Gephi, is an amazing piece of software for building and visualising different types of network. It is considered the go-to software for network analytics and visualisation and is widely used by those who study social networks, such as myself. I use Gephi almost on a daily basis.
As well as producing some amazing visuals, Gephi is loaded with many features a few of which include performing statical analysis, multiple layout algorithms and, most importantly, the ability to import and export different formats.
This blog post will cover the basics for importing a network into Gephi using data stored in a spreadsheet. Why a spreadsheet? Spreadsheets are useful for storing tabulated data, in this case, an edge list. In its basic form, an edge list can be represented with two columns – a source column and a target column.
In my experience, this is a really useful feature as is it allows me to import from an external source such as data produced from a Python script using
pandas. Also, Gephi works with most spreadsheet formats, including Excel and CSV files.

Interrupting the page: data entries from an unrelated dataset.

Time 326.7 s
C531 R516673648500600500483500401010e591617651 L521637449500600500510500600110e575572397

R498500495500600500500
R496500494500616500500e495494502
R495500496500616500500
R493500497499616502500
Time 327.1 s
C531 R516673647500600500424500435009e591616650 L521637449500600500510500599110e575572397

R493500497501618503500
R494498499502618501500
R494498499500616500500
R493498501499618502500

To get things going, you’ll need to ensure that your spreadsheet has at least two columns named “source” and “target”. Without these names, Gephi won’t be able to figure out which are the source and target nodes. You can also include additional columns to represent things like a timestamp, weight or any other edge attributes.
With your spreadsheet, go ahead and open Gephi (assuming that you have already installed it). You should be presented with a welcome box (just close it for now) and a blank screen similar to the following.

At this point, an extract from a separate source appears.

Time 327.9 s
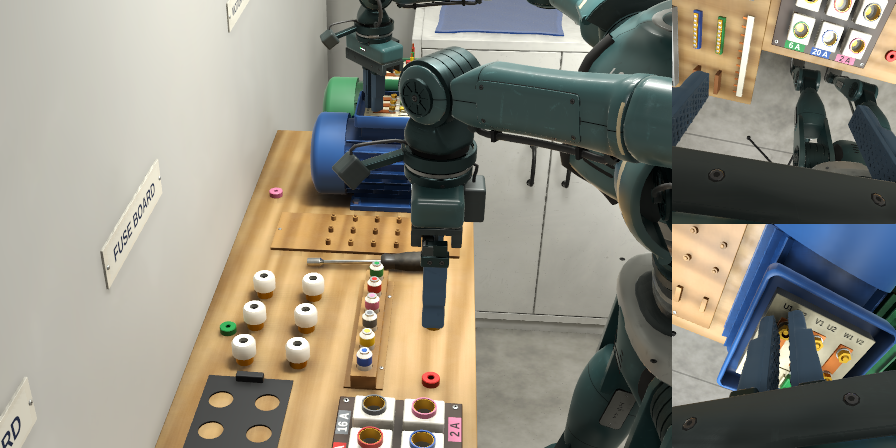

Step 1: Locate Spreadsheet
Next, go and locate “File” from the top menu and select “Import spreadsheet…”
This will open up a new dialogue prompting you to locate the spreadsheet file you wish to import. Go ahead and click “Open”. In my case, I’ll be importing a retweet network based upon tweets which mention the word “London”. The source and target will represent anonymized users.
Step 2: Preview Data
Once the file has been selected, it will take a few minutes to load in Gephi. This may take a while depending on the size of the network. Once it has finished, you’ll get a nice little preview window to check to make sure that things look right. Make sure that under “Import as:” it’s selected as “Edges table”.
Step 3: Specify Columns
If you have multiple columns like me, you will be presented with the opportunity to select which columns you would like to include and their data type. In my case, because I had a column for timestamp, it has automatically detected it as a “Timestamp Set”. Click “Finish” and wait as it loads in.
You’ll then be presented with another dialogue informing bunch of warnings. Just ignore them for now. You will also e presented with some basic stats such as No. nodes and edges (Wow, my network was bigger than what I thought).

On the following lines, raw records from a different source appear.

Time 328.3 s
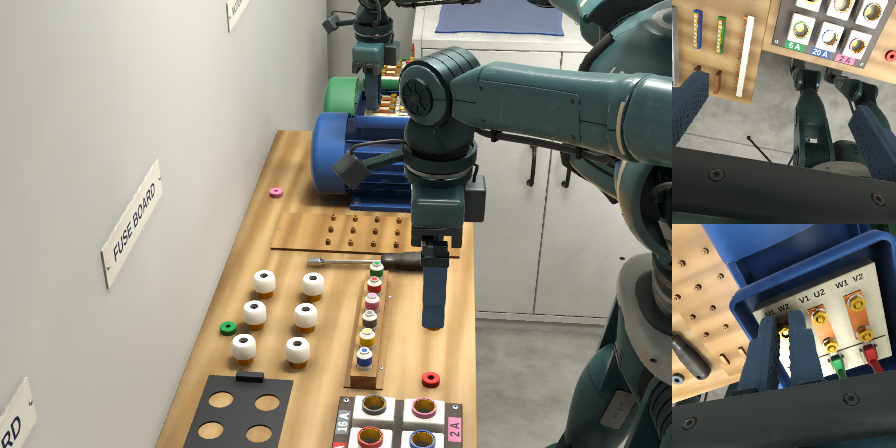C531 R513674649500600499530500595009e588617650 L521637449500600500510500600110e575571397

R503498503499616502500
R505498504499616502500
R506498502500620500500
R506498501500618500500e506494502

At this stage, you can specify if you wish to use a directed or undirected graph under “Graph Type: “. You can also specify an “edge merge strategy” which is used to handle duplicate edges. In this example, I selected “Sum” to count all duplicate edges.
Once done, go ahead and click “OK”. You have now successfully loaded a network into Gephi from a spreadsheet.
As stated earlier, Gephi can do many things, but, by far the most valuable feature is the ability to import data from spreadsheets. This makes it possible to visualise and analyse custom datasets, including things like retweet networks. As you have seen, importing data from a spreadsheet is fairly straightforward and can be extended through additional edge attributes to form some rather interesting graphs.